Letter to Editor (Feb 2011)
Second Chance for AROB
This is in response to Brett Walderbach’s Feb 8, 2011 letter “Second Chances OK, but there is a limit.” Mr.Walderbach attempts to outline Adam Robinson’s “multiple chances to prove his commitment to his coach and his teammates, and summarizes that he didn’t value those chances”. Mr. Walderbach presents his opinion as though he had inside information and was privy to the sequence of events that unfolded during the 2010 football season. I did not see Mr. Walderbach along that journey. What was taking place behind the Game Day scenes that would lead to suspension for academic indigestion and then again for the Insight Bowl.?
The average college football player will sustain a breathtaking 950 to 1,110 sub concussive blows per season – hits that are enough to do cumulative damage to brain tissue, but not enough to cause immediate symptoms. This is what is called a “dose response”, or in other words after a certain number of hits, the damage starts to show.
Studies have been conducted to determine the force of the hit by placing accelerometers in the helmets of player’s. The unit of measure used was the “g-force”. The liftoff of the Saturn V moon rocket exposed its crew to a maximum of four g’s. A roller coaster can exceed 6 g’s. College football players collide with each other with an impact of nearly 23 g’s – which is the average hit.
It’s not necessary to be hit in the head to have concussive damage. When the head snaps back and forth, the brain sloshes with it – hitting the skull. Part of the dilemma is that a player whose brain has been jolted on a sub concussive level is more likely to stay on the field and return there week after week. When the brain is shaken too hard, nerve fibers are torn and a protein called tau is released. The brain does try to clean up the mess and if given enough time it could. If there is no recuperation time and the hits keep coming, the protein accumulates and becomes like a sludge in the brain. The damage is impossible to see without a postmortem exam.
40% of players who experience a concussion are back on the field before their brains have fully healed. Sometimes two mild injuries can do more damage than one severe one. Players who return to the field before they have fully recovered may even suffer what is known as Second Impact Syndrome (SIS). In this case, another blow to the head leads to fatal brain bleed.
Individuals who suffer head trauma will be fine if they don’t do anything. But the moment they try to do something like read a book they will get a headache. Functioning neuro-imaging experiments show that more of the brain is used to accomplish easy tasks in the days after a concussion.

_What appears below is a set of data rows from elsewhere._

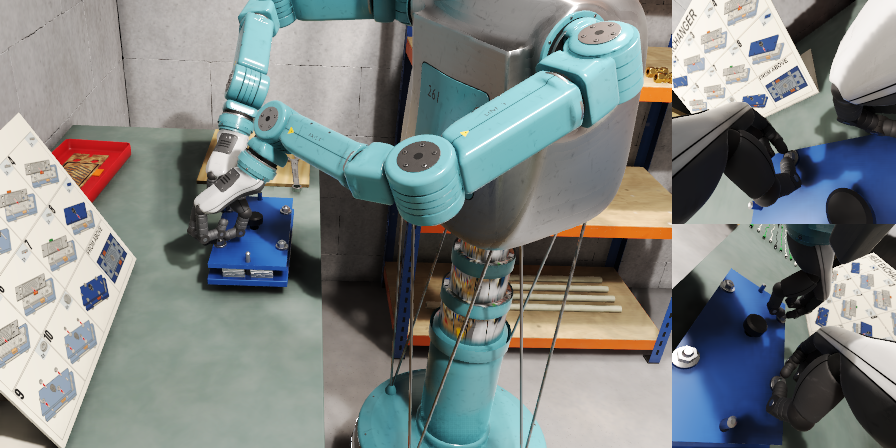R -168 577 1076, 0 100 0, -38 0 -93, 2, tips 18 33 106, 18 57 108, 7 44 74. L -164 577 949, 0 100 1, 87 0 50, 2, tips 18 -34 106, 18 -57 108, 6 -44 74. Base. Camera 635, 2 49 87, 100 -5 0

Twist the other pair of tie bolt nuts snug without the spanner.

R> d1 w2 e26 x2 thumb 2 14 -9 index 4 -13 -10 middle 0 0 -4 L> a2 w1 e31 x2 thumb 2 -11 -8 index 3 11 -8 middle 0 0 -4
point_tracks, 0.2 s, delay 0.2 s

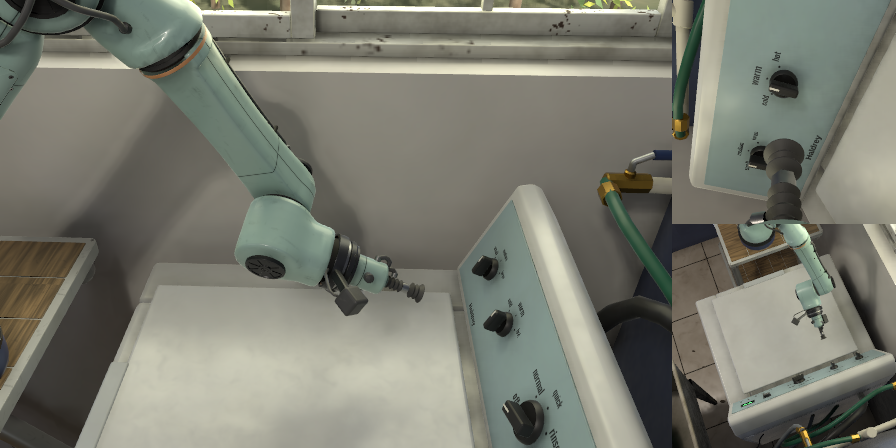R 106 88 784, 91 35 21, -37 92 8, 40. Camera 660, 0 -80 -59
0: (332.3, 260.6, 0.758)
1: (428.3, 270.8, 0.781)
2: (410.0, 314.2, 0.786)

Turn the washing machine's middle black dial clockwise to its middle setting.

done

Like an ankle sprain, the best cure is rest. Mental exertion – like the daily grind- can prolong the symptoms of a concussion.
A concussion is the invisible injury that affects the memory and neurological function of the brain. The brain is more than a joint or a limb. It is the seat of the self. The cognitive functioning is the sum of all thinking, planning, and problem solving within the brain. Brain injury has the potential to alter cognitive skills such that these “automatic” processes no longer work as efficiently as they once did.
Adam was awesome on the field as he spun, juked and struggled for a second and third effort, dragging defenders with him – doing what he loves most. As the accumulation of the hits and the concussions took control of his body and mind, effecting his academics, his problem solving skills, his performance on the field, his ability to cope with the demands on his time, and his health – he began to flounder. The second chance that Adam really needed was guidance and direction. He was told he was fine – his brain was healed - but he wasn’t. He didn’t understand what was going on – why some symptoms continued when he should have been back to a pre-concussed state.
The first thing we need to do is become smarter about the damage from the cumulative hits and the concussions. Understanding the danger also means learning to recognize the post-injury symptoms. Had there been a collective effort in several different areas to monitor him medically, academically, and psychologically, they would have been able to determine that Adam needed help not because he didn’t value his team - not because he didn’t value his chances - but because he was suffering mentally.